Weekly Update: November 4, 2015

| November 4, 2015

Weekly Update: November 4, 2015

 

Big Picture Outlook:

Let’s touch on some important housekeeping measures today…

It was recently brought to my attention that some subscribers may not be getting their trade alert/weekly update emails in a timely fashion- if at all.

Here’s what happened…

A valued subscriber couldn’t find yesterday’s trade alert email.  Of course, a missing or delayed trade alert can cause problems entering the recommended option contract at a fair price.

But after some research, it was discovered the missing email was in the subscriber’s spam/junk email folder.

To avoid this scenario, please make sure our email address, [email protected], is whitelisted with your email provider.

If it’s not, valuable trade alert and weekly update emails may go unnoticed.

That brings me to another point…

I was made aware of this subscriber’s situation via Twitter.  As you may know, over the past few weeks I’ve mentioned that anyone can follow me on Twitter via my handle: @CommodityRes.

By following me, you’ll receive timely posts on commodity related topics and other market related information.  Fact is, Twitter a great way to keep tabs on what I, as well as other industry experts, think about the current market.

Keep in mind, Twitter is 100% free.

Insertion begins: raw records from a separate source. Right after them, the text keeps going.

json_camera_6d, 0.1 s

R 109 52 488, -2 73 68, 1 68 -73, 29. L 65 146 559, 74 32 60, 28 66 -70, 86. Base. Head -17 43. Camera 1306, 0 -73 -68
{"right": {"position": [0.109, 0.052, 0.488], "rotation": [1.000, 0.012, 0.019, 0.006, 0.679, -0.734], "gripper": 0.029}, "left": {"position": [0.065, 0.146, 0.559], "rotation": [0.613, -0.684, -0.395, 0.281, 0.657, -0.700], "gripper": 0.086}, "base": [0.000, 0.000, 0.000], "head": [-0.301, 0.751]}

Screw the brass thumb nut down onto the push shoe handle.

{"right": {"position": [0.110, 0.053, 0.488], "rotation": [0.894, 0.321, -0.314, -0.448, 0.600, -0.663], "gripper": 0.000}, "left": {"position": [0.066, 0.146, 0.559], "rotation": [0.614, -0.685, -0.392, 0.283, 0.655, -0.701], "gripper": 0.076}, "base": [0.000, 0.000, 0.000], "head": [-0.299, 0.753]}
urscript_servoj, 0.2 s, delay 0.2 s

All you have to do is sign up and get the app on your mobile device and/or computer.

But please be aware…

I cannot give personalized financial advice via Twitter.  While I’m happy to give pointers and tips about trading in general, I cannot personally recommend what you do with a particular option position.  That information is reserved for our trade alert/weekly updates, which you’ll find in your email inbox.

With that out of the way, let’s check in on a few of our open positions…

 

Portfolio Highlights:

Editor’s Note: I won’t update every open position in every update.  I focus on the positions with significant news or price movement.

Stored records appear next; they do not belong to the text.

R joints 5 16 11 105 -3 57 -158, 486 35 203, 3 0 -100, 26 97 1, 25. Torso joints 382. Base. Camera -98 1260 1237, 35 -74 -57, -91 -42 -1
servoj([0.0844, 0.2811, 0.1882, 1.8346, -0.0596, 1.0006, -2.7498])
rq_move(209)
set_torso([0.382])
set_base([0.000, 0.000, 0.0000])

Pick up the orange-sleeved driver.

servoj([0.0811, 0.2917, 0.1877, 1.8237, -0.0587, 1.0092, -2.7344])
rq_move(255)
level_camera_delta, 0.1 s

. . . . SPDR Gold Trust $GLD November 20, 2015 $111 puts

Well folks, last week’s FOMC announcement stuck a dagger into the heart of gold bulls.  The commodity has plunged over $70 an ounce since their hawkish statement.  What’s more, it appears the commodity has the momentum to drop to $1,100 or lower in coming weeks.

Now, listen closely…

I realize this was a tricky trade to manage.  $GLD rallied to our risk control line at $112.50 the day of the FOMC announcement.  As a result, conservative investors may have chosen to close this trade.  If you did, don’t get frustrated that you’re missing out on gains.

After all, disciplined trading is the key to long-term success.

However, there are aggressive traders that swing for the fences with each option trade.  In other words, they’re willing to risk the full amount of their option contract purchase price in each new position.

With that said, if you’re still holding these $GLD $111 puts, you’re sitting on some very nice gains.  In fact, $GLD has already surpassed our first target at $109 and our second target at $108.

Therefore, everyone should have already collected most of their profits in this trade.

However, if you’re in the enviable position to hang on to a small remaining $GLD put position for the chance of additional downside in gold, do so.

. . . . Newmont Mining $NEM November 20, 2015 $18 calls

Despite the fact gold is careening lower, $NEM is holding up incredibly well. The gold miner is trading just shy of $19 a share, which is not far from the recent multi-month highs at $20.57 set a few days ago.

How is $NEM able to fight off gold bears?

The company recently reported Q3 earnings that were well ahead of analysts’ estimates.  $NEM brought in $0.23 a share in earnings, which is better than the $0.19 expected.

Remember, this trade already achieved our first profit target at $19.00 weeks ago.  As a result, everyone should have collected some nice profits.

If you’re aggressive, you can hold a small $NEM call position for the possibility of higher prices.

. . . . Market Vectors Gold Miners $GDX December 18, 2015 $16 puts

As you know, this trade was released just after the FOMC meeting last week.  Thanks to the downturn in gold, $GDX is slowly working its way back to the 52-week lows set in September.

The recent downturn has our $16 puts trading up to a $1.73 bid as I write.  That’s a 32% gain from our entry at $1.31 last week.

Should $GDX break below minor technical support at the $14.50 area, it should easily drop to our first profit target at $14.00.

Keep holding these puts for further downside in gold miners.

. . . . ConocoPhillips $COP January 15, 2016 $57.50 calls

$COP is seeing some backfilling price action today as the price of WTI crude falls back towards $46 a barrel.

What’s sending crude lower?

This morning’s EIA inventory report revealed a 2.8 million barrel build for the week of October 30th.  What’s more, there was an unexpected upturn in US production.

Clearly, WTI will have a hard time holding onto any gains with fundamental developments like that.

Keep in mind, our call trade in $COP is purely based on the promising technical breakout put forth in yesterday’s trade alert.  Should $COP fall below the risk control line at $53.90, conservative investors may want to close this trade.

. . . . Franco-Nevada $FNV October 16, 2015 $40 puts

Aggressive traders who remained in these puts after our $44.15 risk control line was hit, saw them expire worthless on October 16th.  This trade is officially closed.